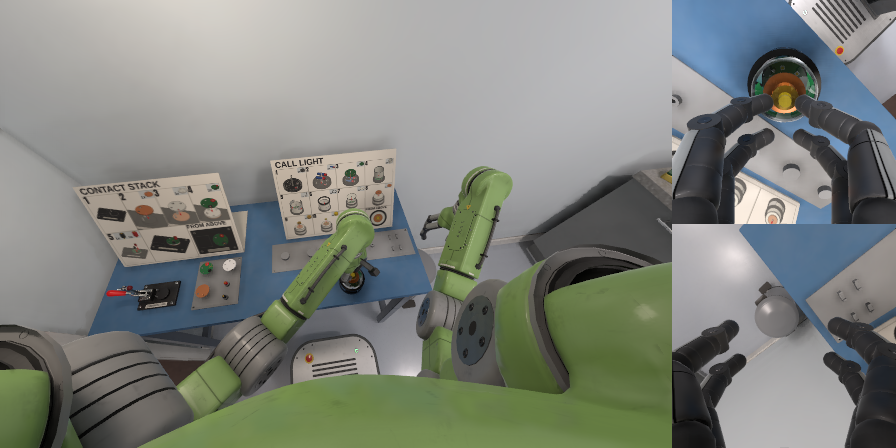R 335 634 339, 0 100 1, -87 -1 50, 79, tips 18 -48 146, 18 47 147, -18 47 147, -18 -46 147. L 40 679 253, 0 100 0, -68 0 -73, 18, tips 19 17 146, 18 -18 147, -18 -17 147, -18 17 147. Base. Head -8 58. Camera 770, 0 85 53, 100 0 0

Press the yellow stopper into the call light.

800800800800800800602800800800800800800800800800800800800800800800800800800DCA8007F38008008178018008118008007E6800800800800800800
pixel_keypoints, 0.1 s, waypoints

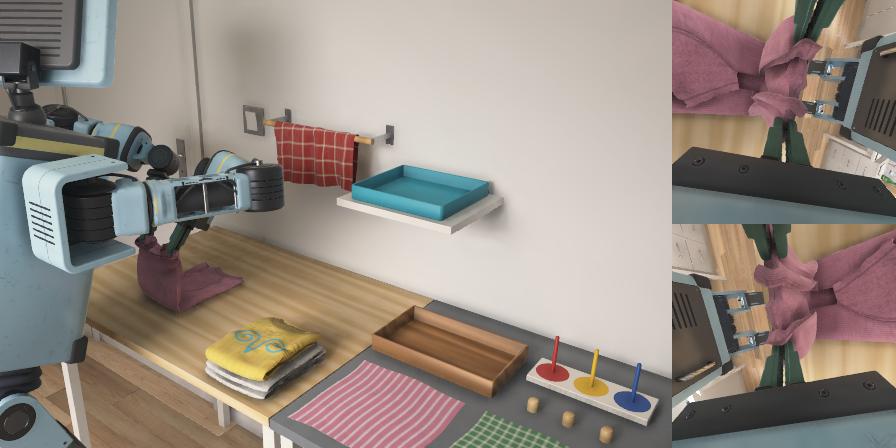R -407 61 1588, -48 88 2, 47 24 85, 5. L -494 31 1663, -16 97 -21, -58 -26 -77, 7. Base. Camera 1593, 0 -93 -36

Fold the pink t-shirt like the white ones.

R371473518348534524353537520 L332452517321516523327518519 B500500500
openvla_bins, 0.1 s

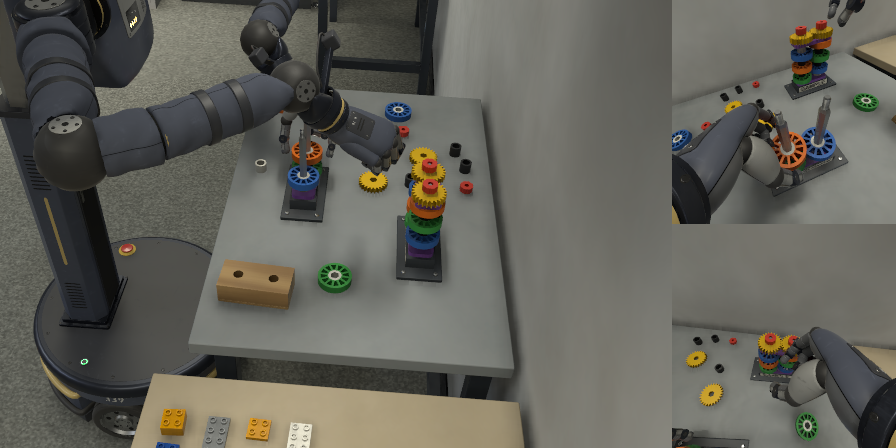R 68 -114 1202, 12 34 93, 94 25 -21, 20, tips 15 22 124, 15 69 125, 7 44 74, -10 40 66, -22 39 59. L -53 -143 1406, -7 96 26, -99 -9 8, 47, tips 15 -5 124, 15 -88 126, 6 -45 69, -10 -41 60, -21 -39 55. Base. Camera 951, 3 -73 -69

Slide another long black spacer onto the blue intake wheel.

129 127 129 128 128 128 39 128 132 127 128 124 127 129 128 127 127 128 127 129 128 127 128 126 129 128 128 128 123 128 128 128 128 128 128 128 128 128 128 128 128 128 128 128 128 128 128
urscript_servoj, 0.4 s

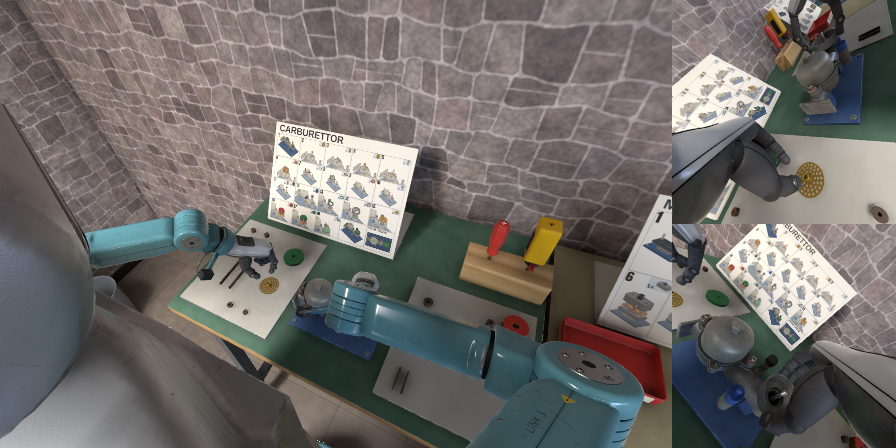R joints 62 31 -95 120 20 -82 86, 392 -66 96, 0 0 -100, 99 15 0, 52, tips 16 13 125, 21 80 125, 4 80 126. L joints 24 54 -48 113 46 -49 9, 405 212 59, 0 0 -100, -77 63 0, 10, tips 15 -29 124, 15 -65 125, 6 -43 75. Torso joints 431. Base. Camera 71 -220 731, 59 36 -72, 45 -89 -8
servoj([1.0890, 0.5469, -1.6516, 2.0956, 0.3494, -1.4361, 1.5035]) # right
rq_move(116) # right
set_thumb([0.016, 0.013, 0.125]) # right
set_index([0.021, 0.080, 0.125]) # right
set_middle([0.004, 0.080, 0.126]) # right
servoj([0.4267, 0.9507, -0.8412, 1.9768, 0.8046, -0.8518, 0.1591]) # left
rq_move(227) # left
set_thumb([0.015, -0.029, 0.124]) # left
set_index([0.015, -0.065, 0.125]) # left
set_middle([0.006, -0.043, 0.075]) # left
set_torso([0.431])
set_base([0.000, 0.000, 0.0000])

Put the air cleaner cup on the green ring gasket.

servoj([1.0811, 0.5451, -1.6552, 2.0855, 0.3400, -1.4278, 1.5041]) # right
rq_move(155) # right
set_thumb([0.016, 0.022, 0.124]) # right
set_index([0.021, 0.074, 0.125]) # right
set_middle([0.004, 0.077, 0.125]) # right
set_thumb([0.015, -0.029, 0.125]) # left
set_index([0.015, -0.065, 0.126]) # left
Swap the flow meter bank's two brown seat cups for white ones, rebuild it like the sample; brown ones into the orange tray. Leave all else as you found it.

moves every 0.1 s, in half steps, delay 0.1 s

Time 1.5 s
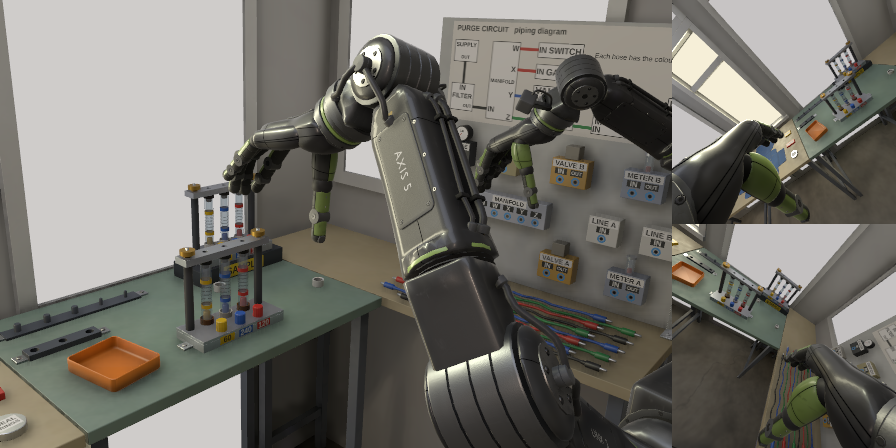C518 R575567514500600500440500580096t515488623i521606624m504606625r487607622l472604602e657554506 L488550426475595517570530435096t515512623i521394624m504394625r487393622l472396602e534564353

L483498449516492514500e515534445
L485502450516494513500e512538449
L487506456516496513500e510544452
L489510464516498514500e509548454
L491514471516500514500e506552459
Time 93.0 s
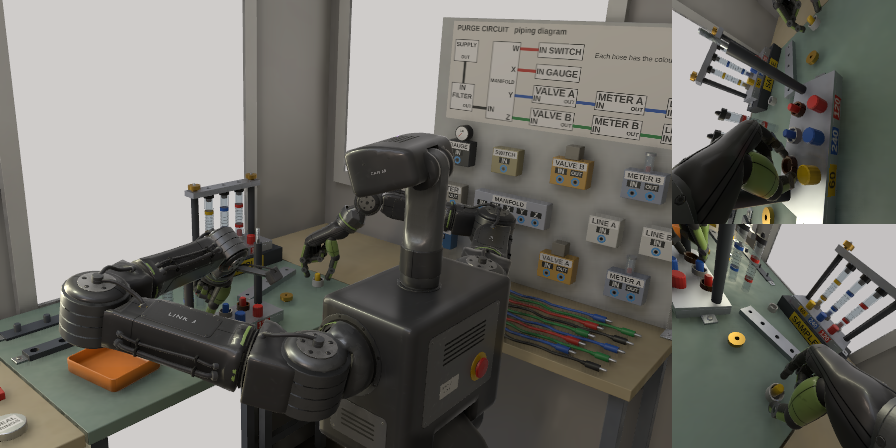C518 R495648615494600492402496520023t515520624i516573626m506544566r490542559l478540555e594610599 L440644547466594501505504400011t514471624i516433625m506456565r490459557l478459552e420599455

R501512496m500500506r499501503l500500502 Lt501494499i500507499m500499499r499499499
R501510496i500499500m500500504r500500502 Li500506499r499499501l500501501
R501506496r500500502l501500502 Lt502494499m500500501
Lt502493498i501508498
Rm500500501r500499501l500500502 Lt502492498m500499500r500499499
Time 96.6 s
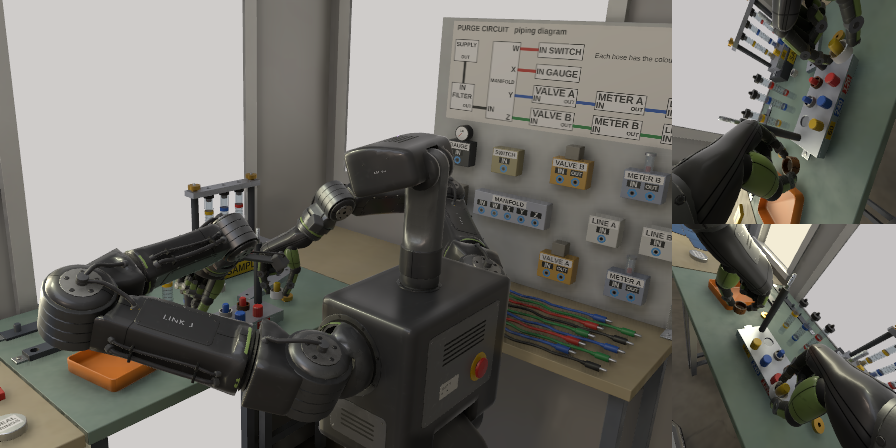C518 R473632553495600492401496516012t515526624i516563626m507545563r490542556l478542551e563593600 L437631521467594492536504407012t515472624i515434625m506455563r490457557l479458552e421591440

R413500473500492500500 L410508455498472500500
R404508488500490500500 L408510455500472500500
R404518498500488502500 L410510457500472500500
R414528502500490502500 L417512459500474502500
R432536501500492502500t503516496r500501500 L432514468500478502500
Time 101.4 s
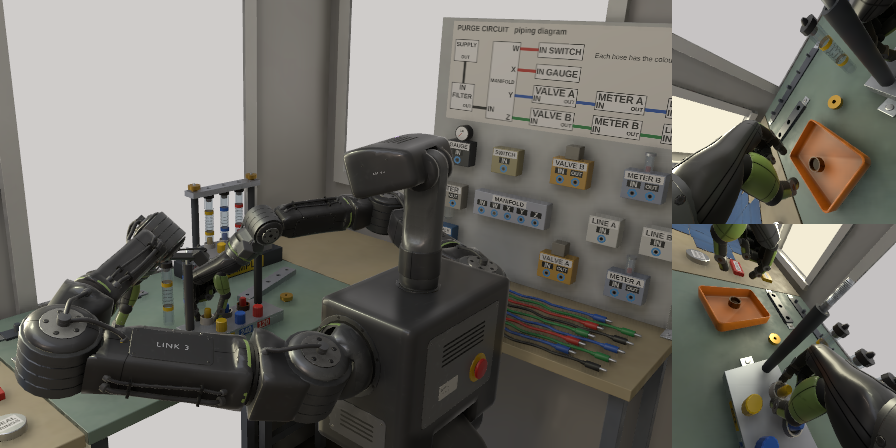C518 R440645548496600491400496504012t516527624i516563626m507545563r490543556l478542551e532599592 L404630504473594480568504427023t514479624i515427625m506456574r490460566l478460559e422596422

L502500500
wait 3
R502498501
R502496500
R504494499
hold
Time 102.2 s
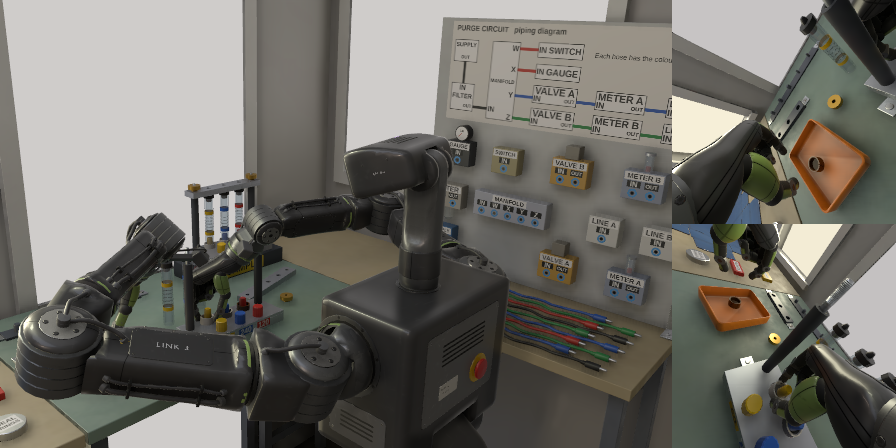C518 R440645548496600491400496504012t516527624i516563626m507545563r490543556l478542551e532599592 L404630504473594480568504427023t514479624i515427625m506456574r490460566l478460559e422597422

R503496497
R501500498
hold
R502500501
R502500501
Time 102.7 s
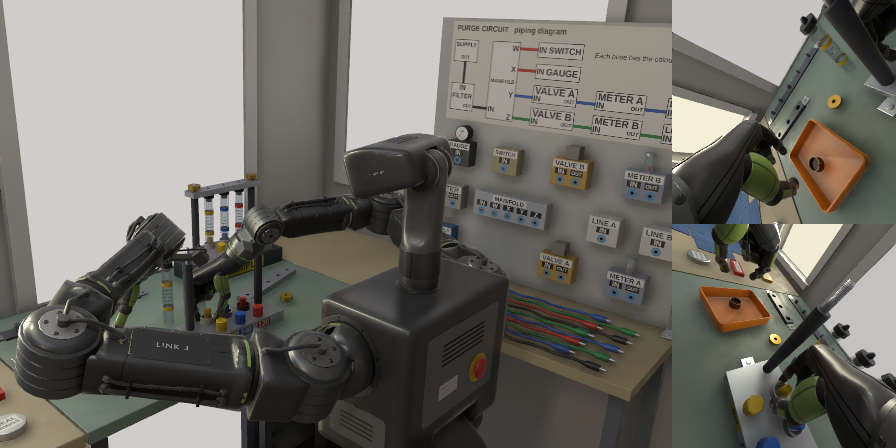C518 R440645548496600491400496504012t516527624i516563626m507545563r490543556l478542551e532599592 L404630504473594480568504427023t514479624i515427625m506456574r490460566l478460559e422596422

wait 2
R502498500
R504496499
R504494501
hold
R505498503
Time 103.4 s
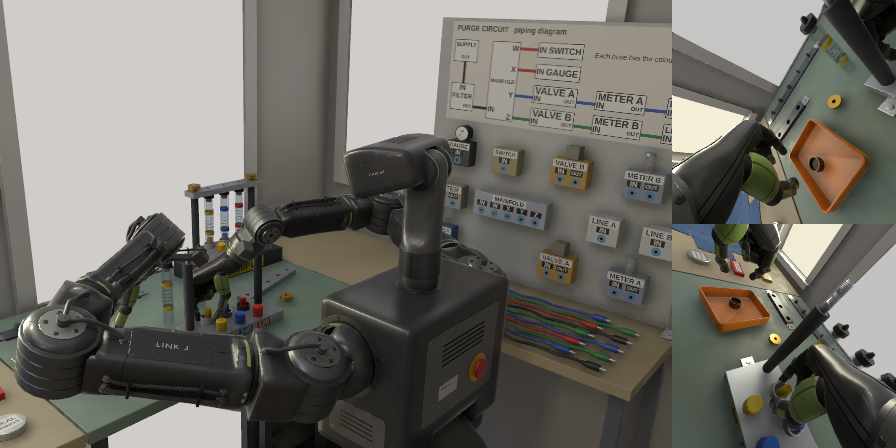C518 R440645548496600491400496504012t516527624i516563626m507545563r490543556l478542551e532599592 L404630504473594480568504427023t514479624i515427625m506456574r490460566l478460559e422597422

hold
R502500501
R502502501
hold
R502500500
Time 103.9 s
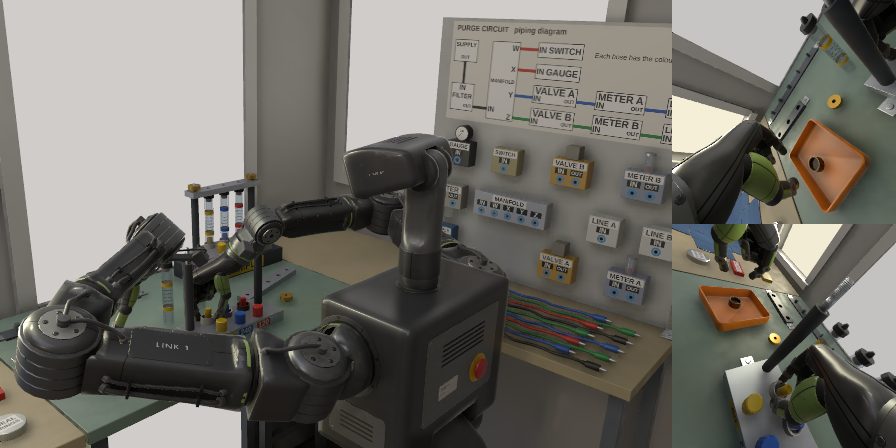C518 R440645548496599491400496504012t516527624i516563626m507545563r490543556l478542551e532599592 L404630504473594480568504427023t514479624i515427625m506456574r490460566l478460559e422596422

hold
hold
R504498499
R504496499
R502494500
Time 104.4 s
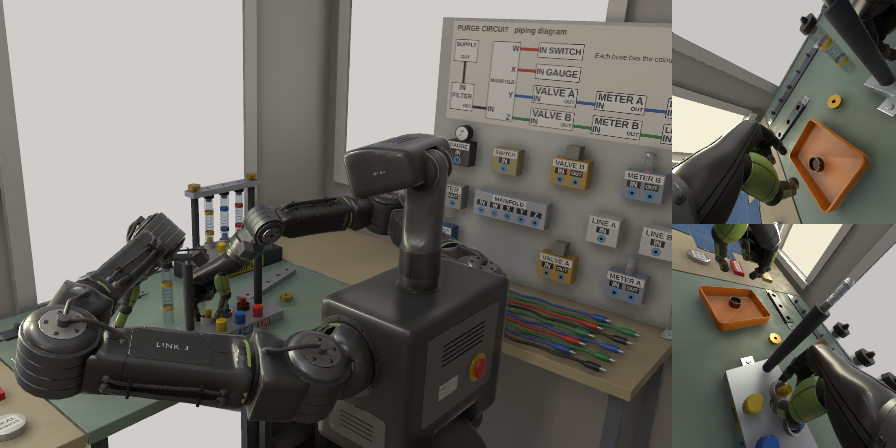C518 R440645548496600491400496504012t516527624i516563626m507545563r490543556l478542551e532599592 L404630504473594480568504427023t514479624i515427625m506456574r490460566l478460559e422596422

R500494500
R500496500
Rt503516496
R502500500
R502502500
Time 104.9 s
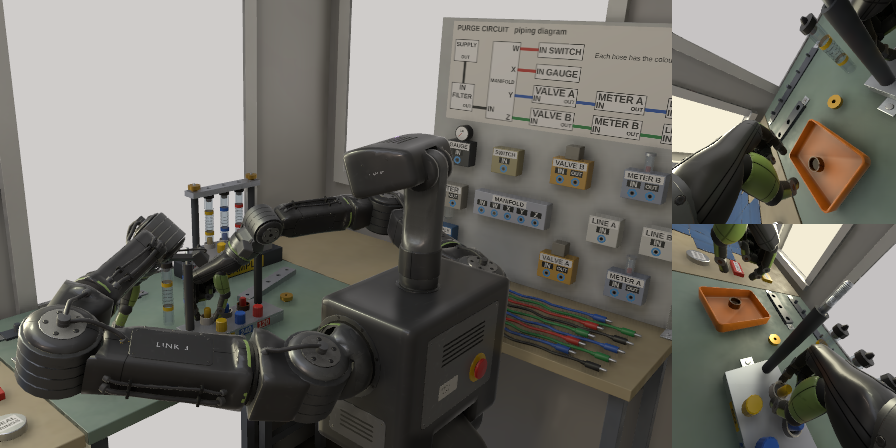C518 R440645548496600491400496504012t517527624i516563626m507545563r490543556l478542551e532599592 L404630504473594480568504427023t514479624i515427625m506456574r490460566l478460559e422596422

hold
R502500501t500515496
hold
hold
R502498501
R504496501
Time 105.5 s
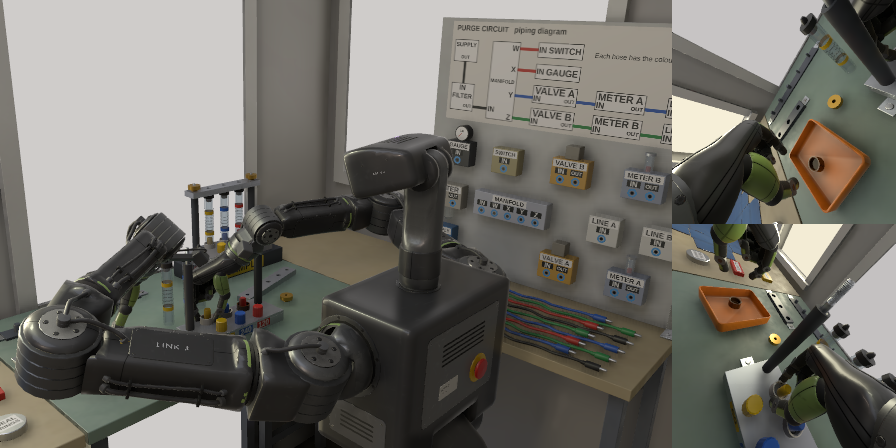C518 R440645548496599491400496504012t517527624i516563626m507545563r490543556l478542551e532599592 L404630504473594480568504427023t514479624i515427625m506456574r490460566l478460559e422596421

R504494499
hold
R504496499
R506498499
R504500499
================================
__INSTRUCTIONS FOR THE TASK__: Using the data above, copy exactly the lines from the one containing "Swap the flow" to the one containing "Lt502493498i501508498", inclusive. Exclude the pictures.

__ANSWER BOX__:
Swap the flow meter bank's two brown seat cups for white ones, rebuild it like the sample; brown ones into the orange tray. Leave all else as you found it.

moves every 0.1 s, in half steps, delay 0.1 s

Time 1.5 s
C518 R575567514500600500440500580096t515488623i521606624m504606625r487607622l472604602e657554506 L488550426475595517570530435096t515512623i521394624m504394625r487393622l472396602e534564353

L483498449516492514500e515534445
L485502450516494513500e512538449
L487506456516496513500e510544452
L489510464516498514500e509548454
L491514471516500514500e506552459
Time 93.0 s
C518 R495648615494600492402496520023t515520624i516573626m506544566r490542559l478540555e594610599 L440644547466594501505504400011t514471624i516433625m506456565r490459557l478459552e420599455

R501512496m500500506r499501503l500500502 Lt501494499i500507499m500499499r499499499
R501510496i500499500m500500504r500500502 Li500506499r499499501l500501501
R501506496r500500502l501500502 Lt502494499m500500501
Lt502493498i501508498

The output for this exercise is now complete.